Isabelle va hacia el porche de nuevo.

—¿Ese brazo se lo rompió en el coche?

—No, qué va. La última inquilina que tuve antes de ésta, que estuvimos celebrando su divorcio y servidora se…, se portó mal. ¡Ay, qué harta estoy de mí misma!

De pronto parece que van a saltársele las lágrimas y desaparece en el interior de la casa. Picado por la curiosidad, Guido echa una ojeada hacia la ventana, y después saca un bloc y un lápiz y se pone a dar vueltas alrededor del coche, tomando nota de los desperfectos.

Isabelle atraviesa apresuradamente la casa, sube al piso de arriba y entra en una habitación.
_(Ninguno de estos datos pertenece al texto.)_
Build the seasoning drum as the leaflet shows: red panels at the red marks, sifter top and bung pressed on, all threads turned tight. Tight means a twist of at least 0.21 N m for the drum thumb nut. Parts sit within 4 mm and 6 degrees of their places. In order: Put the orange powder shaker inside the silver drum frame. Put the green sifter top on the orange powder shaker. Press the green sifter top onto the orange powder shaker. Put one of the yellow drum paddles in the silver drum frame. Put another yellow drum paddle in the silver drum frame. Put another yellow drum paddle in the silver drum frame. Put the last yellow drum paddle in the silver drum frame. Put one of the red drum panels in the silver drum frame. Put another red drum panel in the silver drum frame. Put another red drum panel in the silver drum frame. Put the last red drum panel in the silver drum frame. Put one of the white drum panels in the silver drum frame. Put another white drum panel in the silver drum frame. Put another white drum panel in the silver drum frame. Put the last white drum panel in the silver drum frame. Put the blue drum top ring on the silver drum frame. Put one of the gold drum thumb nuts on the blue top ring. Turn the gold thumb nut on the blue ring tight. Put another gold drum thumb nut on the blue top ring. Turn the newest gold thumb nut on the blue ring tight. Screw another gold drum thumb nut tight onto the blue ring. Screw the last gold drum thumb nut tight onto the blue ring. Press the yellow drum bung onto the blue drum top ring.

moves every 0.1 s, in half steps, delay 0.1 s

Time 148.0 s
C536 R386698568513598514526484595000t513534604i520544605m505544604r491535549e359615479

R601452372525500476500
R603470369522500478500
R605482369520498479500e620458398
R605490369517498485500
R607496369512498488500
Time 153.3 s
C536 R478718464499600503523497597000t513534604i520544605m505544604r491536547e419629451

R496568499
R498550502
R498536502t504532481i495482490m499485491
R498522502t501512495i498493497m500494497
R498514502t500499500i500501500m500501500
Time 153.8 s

Caos; cajones abiertos; la cama repleta de cartas, artículos de tocador, revistas y rulos.

—¿Podríamos repasar otra vez lo que tengo que decir, Iz? —dice Roslyn en voz alta desde el vestidor.

—Pues claro, guapa. —Va hacia un espejo y arranca un pedazo de papel pegado en el marco. Se sienta en la cama, calándose unas gafas—. Vamos a ver: «¿Su marido, el señor Raymond Taber, la maltrataba?».

No hay respuesta.

—¿Cariño?

Al rato contesta:

—Bueno…, sí.

—Tú di sí y punto, bonita.

Una joven y hermosa rubia sale como un relámpago del vestidor, subiéndose la cremallera del vestido, y va hacia el escritorio, donde con la mano libre hurga buscando algo entre el desbarajuste de potingues, papeles y objetos varios, sin dejar de mirarse de refilón en el espejo. Tiene un aspecto impecable, no le falta un detalle, pero en conjunto da una impresión un tanto atolondrada; tan pronto parece obsesionada por su aspecto como indiferente por completo y gira la cabeza demasiado rápido como para que el peinado le aguante y, con el vestido recién planchado, se pone a cuatro patas para buscar algo debajo de la cama. Pese a la rapidez de sus movimientos, cierta callada introversión se agazapa en su mirada. Lanza una ojeada a Isabelle.

—Sí.

Roslyn se ajusta el vestido en el espejo, concentrada al mismo tiempo en el esfuerzo de responder. Como muchas veces cuando hace algo, cuando observa algo o cuando le sucede algo, una parte de ella se encuentra completamente sola, como una niña nueva en un colegio, desconcertada por su presencia allí, buscando frenéticamente una cara amiga.

Isabelle sigue leyendo:

—¿De qué manera se manifestaba dicho maltrato?

—Pues… ¿cómo decía, que no me acuerdo?

—«Desoía persistente y cruelmente mis derechos y deseos personales, y en varias ocasiones recurrió a la violencia física contra mí». —Isabelle levanta la vista del papel.

—Persistente y… —Roslyn se interrumpe, inquieta—. ¿Es necesario que diga eso? ¿Por qué no puedo decir que «no estaba» y punto? Porque podías tocarlo, pero estar no estaba.

—Bonita, si eso fuera motivo de divorcio, quedarían once matrimonios a salvo en todo el país. Venga, tú repite…

Se oye un bocinazo. Isabelle va a toda prisa hacia la ventana. Abajo, Guido, guardando el bloc, le grita:

—Ya llamarán del despacho para comunicarle la valoración.

Roslyn se acerca a Isabelle y se dirige a él a voces:

—Esas abolladuras no son culpa mía, ¿eh?

Ahora Guido ve por fin a Roslyn, aún detrás de la mosquitera, pero con bastante claridad. Se siente extrañamente avergonzado, azorado.

—Procuraré que se lo paguen lo mejor posible, señorita. Ya lo tiene a punto. Le he cambiado la batería.

—Ah, no, no pienso usar ese coche nunca más. Pediremos un taxi.

—Si salen ya, yo mismo las llevo en la grúa.

—¡Estupendo! ¡Dos minutos! ¡Vístete, Iz! ¡Tienes que hacerme de testigo!

Isabelle toma la mano de Roslyn con un arrebato de emoción.

—Con ésta ya serán setenta y siete las veces que he hecho de testigo en un divorcio. Dos sietes traen suerte, bonita.

—¡Ay, Iz, ojalá!

Roslyn sonríe, pero sus ojos siguen reflejando temor y una confusa consternación. Isabelle sale a la carrera del dormitorio, desatándose el cinturón de la bata con la mano buena.